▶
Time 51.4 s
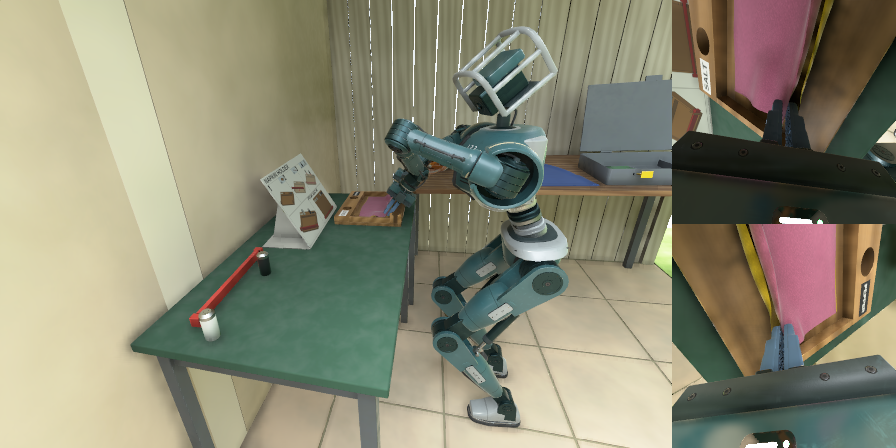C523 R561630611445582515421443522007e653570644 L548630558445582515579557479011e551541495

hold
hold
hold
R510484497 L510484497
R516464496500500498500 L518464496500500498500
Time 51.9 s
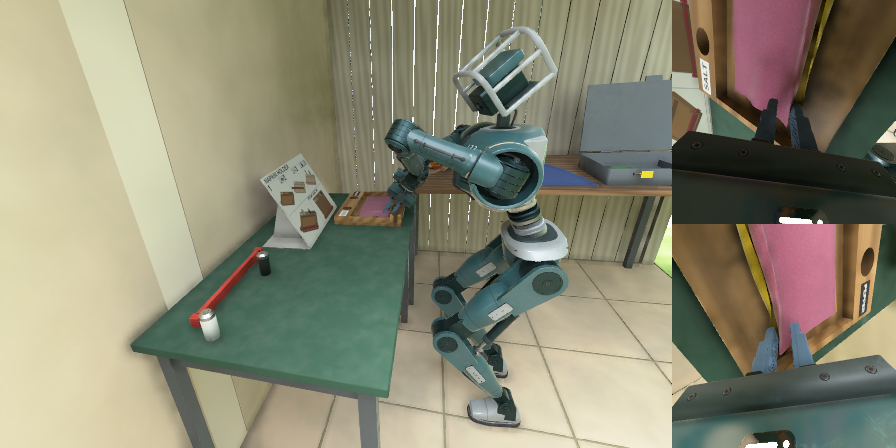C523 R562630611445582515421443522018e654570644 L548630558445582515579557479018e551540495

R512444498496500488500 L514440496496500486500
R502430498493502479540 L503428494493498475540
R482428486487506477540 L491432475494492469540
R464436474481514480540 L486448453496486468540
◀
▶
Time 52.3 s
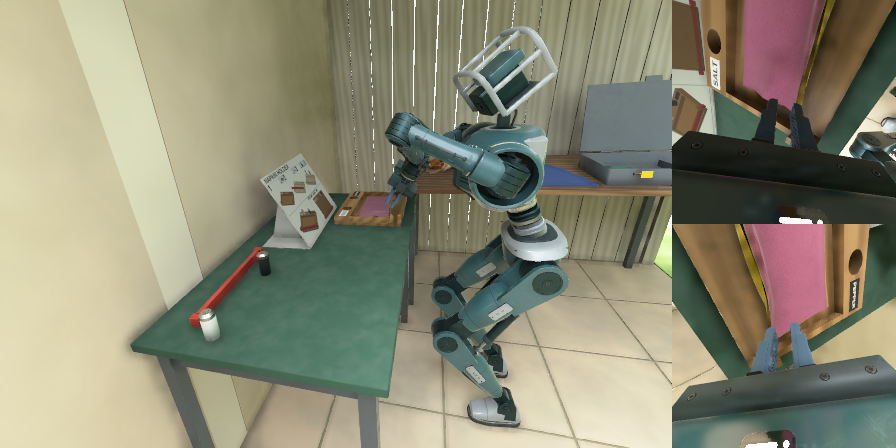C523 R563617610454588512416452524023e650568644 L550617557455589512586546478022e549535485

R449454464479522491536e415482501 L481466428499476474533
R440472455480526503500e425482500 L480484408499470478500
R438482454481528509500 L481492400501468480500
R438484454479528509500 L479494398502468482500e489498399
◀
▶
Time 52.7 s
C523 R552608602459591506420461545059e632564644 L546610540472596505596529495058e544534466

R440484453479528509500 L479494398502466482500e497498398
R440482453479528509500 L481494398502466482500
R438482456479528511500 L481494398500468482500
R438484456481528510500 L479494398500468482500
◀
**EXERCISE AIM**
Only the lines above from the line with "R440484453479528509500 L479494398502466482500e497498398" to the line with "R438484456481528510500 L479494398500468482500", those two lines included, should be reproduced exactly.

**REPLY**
R440484453479528509500 L479494398502466482500e497498398
R440482453479528509500 L481494398502466482500
R438482456479528511500 L481494398500468482500
R438484456481528510500 L479494398500468482500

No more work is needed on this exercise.